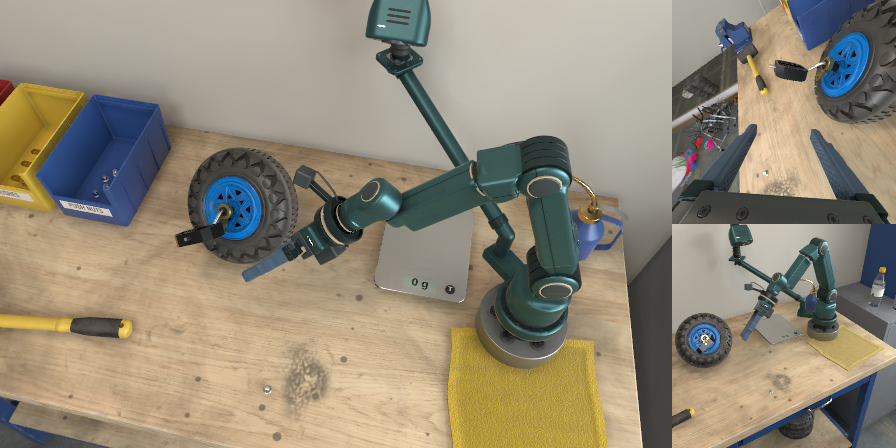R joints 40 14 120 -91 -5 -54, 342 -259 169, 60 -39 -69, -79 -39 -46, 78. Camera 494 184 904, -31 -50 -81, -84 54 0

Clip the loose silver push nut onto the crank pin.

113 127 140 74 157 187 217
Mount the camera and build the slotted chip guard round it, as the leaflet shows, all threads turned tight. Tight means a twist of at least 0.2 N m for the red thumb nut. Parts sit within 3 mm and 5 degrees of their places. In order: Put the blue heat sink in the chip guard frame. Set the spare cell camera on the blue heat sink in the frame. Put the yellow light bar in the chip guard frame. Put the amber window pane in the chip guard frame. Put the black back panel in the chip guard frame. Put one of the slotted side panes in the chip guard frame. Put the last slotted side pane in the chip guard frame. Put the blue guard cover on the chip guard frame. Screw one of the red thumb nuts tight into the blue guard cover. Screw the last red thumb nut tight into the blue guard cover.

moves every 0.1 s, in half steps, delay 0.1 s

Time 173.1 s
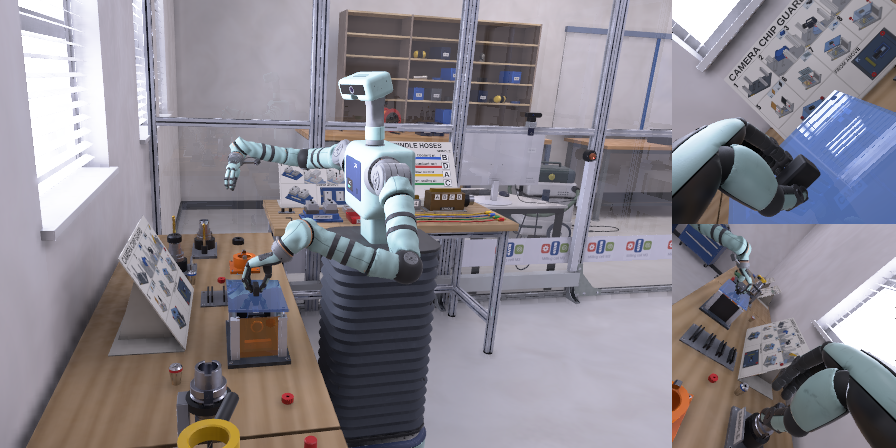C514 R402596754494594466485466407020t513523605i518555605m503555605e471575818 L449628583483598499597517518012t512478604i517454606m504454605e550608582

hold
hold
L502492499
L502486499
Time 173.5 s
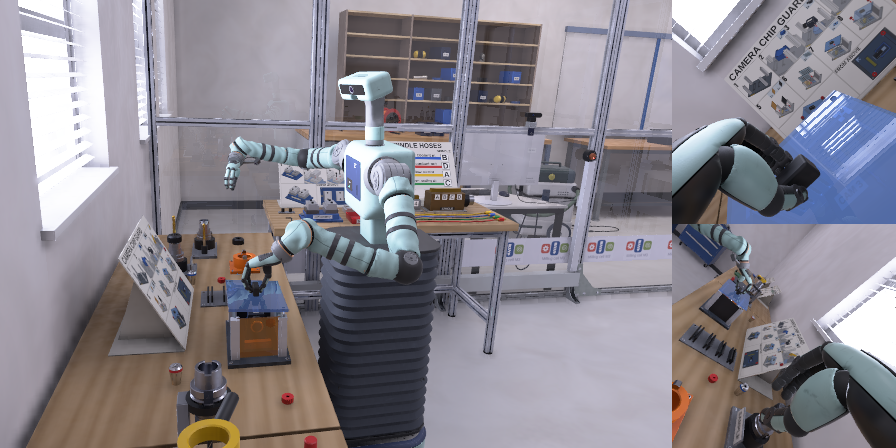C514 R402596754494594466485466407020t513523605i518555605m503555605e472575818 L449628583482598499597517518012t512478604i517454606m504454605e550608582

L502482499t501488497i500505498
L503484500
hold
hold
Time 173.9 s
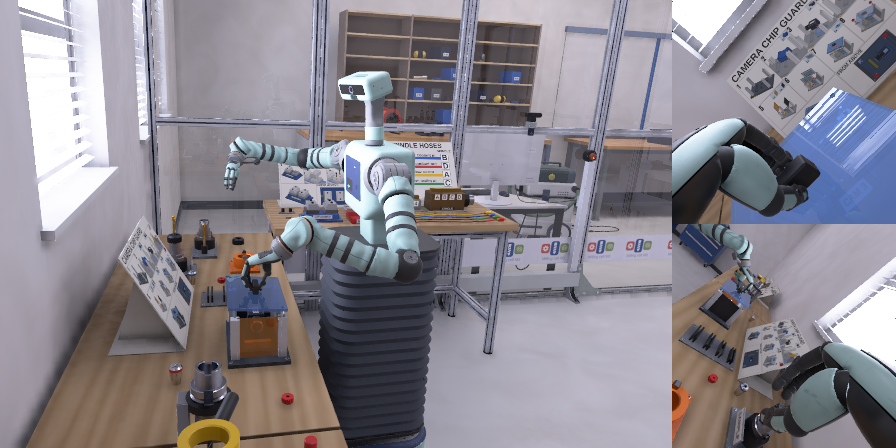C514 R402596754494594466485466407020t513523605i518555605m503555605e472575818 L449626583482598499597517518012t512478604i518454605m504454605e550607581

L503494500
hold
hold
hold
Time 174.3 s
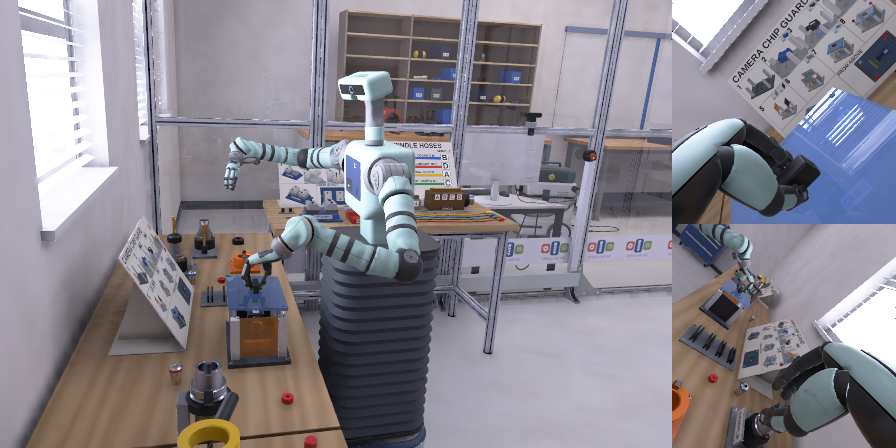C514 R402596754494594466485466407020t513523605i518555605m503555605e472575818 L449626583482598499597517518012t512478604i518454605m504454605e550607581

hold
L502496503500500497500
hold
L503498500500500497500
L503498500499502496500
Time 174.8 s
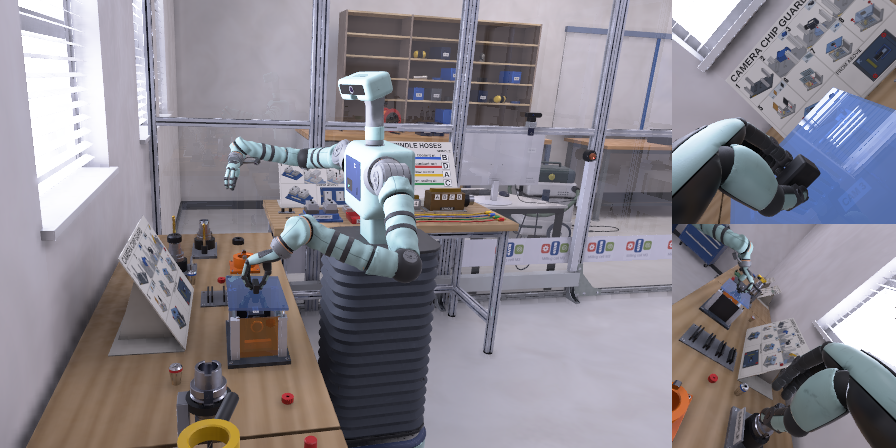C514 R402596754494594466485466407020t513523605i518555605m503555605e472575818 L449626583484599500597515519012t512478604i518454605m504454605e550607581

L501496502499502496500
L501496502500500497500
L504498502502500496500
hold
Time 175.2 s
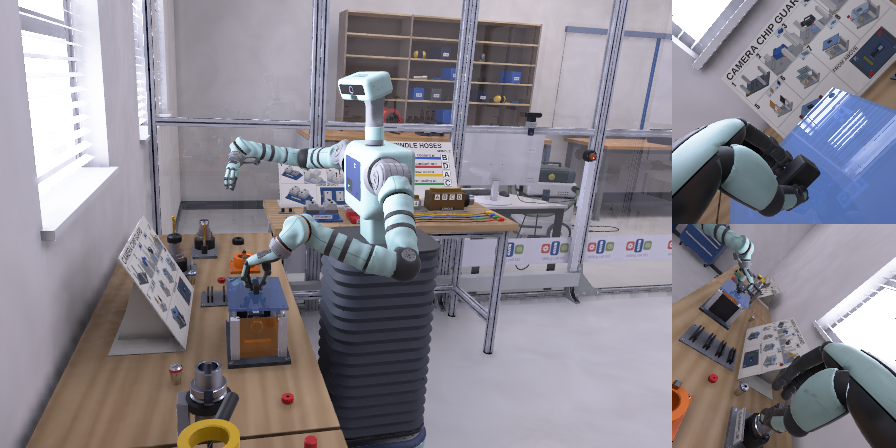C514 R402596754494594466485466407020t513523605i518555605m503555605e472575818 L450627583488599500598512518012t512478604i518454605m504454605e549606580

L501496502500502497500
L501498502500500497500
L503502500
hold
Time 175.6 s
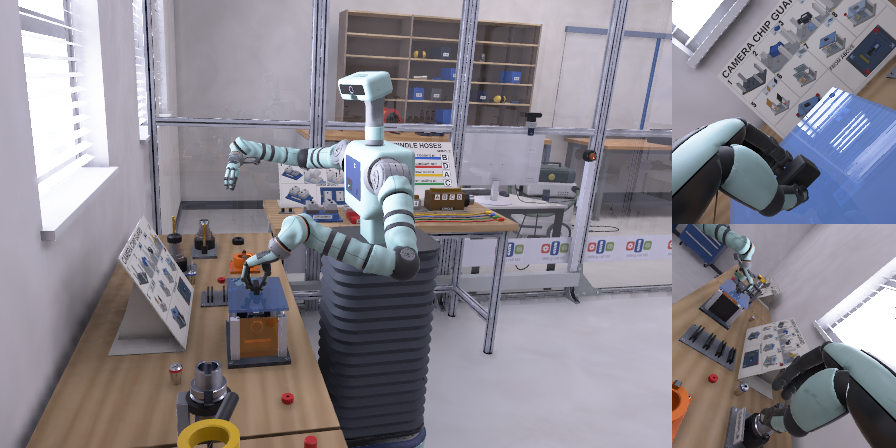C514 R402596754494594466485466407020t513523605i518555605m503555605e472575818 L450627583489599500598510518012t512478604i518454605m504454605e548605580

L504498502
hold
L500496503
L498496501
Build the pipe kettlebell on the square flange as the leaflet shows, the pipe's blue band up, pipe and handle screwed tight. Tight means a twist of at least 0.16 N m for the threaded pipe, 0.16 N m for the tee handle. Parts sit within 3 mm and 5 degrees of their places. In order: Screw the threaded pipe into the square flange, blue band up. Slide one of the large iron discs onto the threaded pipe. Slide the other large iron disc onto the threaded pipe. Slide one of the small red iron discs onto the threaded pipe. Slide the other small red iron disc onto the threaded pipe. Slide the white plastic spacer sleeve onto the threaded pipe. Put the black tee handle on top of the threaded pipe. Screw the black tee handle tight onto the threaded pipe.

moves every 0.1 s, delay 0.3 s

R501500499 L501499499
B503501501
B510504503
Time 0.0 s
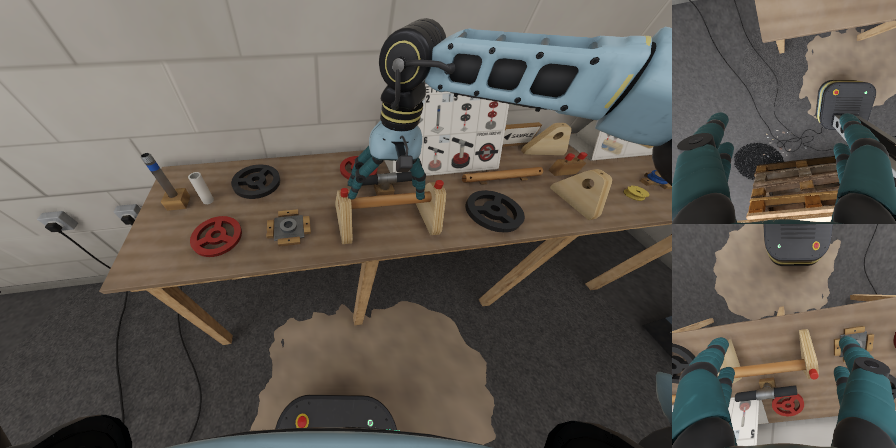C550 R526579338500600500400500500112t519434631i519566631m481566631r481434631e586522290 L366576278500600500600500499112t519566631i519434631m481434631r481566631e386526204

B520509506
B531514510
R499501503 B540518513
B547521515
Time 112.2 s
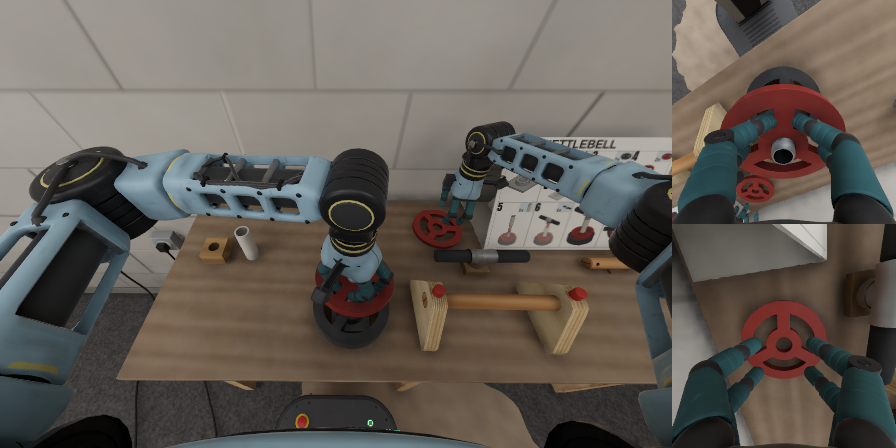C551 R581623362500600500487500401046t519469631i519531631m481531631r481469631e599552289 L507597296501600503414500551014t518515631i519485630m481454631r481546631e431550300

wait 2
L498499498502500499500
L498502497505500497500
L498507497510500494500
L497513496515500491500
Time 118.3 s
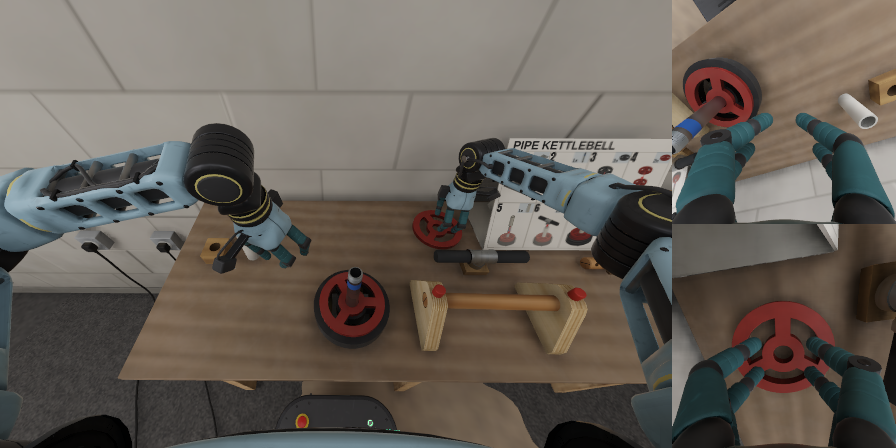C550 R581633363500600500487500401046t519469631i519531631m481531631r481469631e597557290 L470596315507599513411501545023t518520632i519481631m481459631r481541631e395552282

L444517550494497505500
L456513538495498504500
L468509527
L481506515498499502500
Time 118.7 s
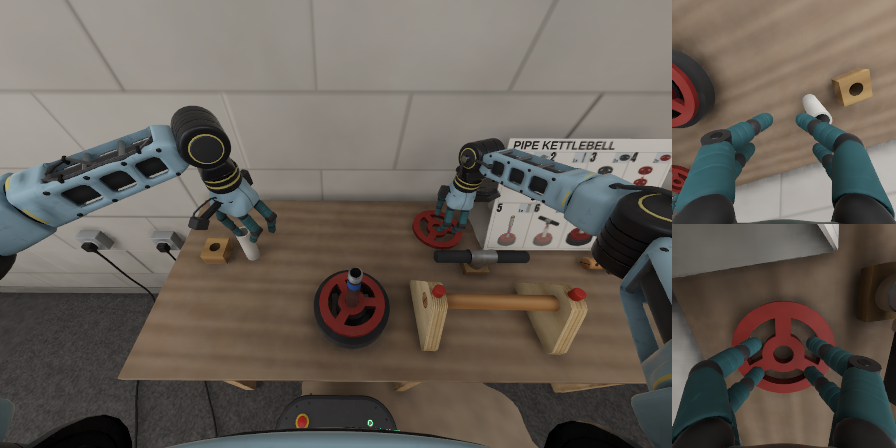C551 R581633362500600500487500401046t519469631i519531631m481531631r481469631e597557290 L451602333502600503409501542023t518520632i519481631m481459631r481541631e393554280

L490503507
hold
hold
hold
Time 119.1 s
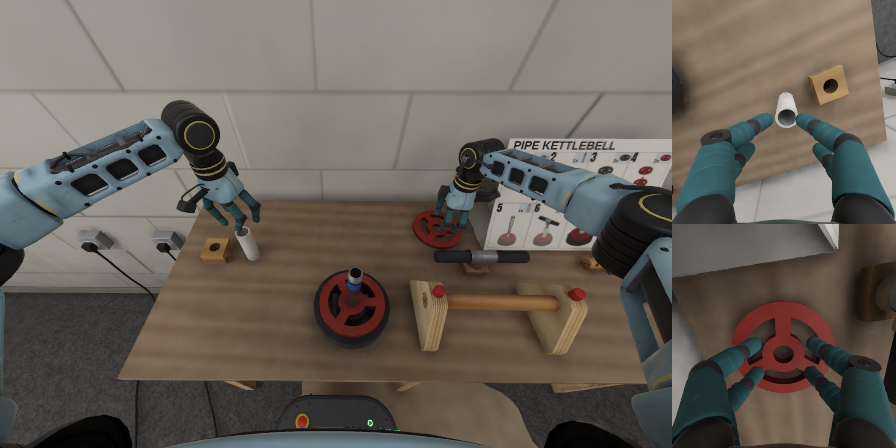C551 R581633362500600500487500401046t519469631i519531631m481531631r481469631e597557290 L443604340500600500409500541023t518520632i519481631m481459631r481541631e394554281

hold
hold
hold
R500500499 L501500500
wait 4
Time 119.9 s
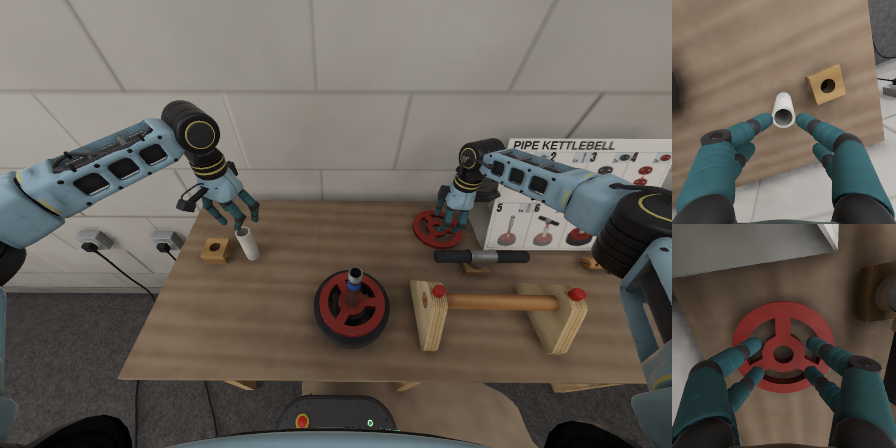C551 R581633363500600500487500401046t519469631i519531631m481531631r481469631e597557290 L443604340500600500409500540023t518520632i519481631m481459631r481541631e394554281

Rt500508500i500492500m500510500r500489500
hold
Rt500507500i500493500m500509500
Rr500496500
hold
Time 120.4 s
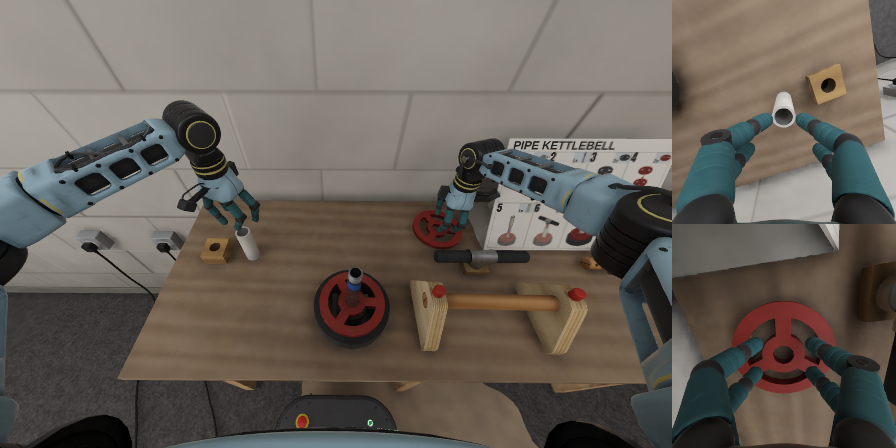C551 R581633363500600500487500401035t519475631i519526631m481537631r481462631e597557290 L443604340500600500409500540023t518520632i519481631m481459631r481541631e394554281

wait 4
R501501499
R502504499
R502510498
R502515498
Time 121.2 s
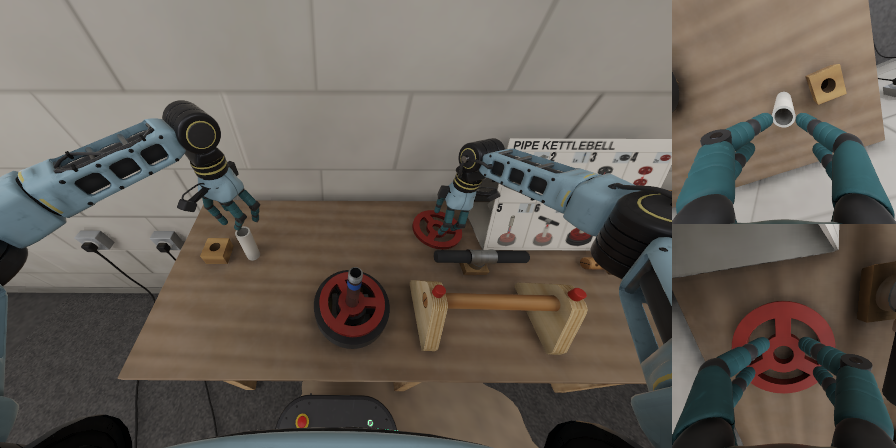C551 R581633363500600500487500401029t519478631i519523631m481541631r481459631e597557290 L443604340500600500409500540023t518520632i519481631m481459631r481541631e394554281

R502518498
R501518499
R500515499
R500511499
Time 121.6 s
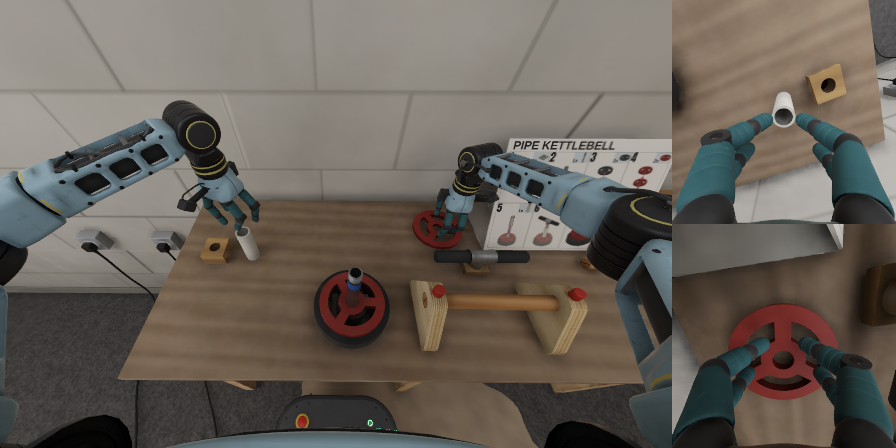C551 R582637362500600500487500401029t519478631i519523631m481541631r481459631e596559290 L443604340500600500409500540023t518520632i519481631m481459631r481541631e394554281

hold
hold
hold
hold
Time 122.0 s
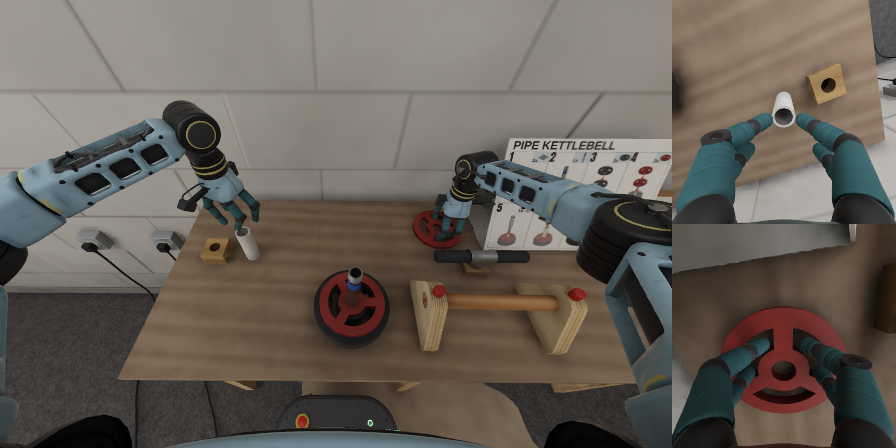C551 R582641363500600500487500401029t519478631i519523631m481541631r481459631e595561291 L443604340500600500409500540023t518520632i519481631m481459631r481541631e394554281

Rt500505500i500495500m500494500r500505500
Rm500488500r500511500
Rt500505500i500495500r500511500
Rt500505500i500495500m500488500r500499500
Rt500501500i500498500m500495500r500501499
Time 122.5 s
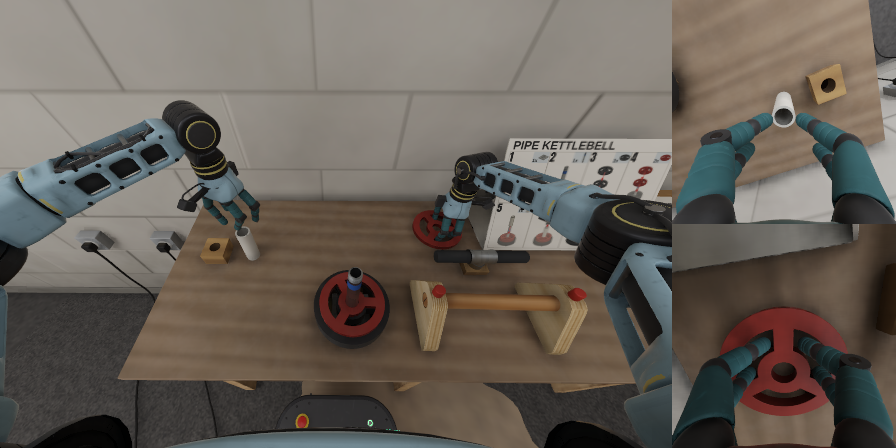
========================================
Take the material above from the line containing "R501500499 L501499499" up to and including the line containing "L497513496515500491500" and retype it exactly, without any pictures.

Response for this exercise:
R501500499 L501499499
B503501501
B510504503
Time 0.0 s
C550 R526579338500600500400500500112t519434631i519566631m481566631r481434631e586522290 L366576278500600500600500499112t519566631i519434631m481434631r481566631e386526204

B520509506
B531514510
R499501503 B540518513
B547521515
Time 112.2 s
C551 R581623362500600500487500401046t519469631i519531631m481531631r481469631e599552289 L507597296501600503414500551014t518515631i519485630m481454631r481546631e431550300

wait 2
L498499498502500499500
L498502497505500497500
L498507497510500494500
L497513496515500491500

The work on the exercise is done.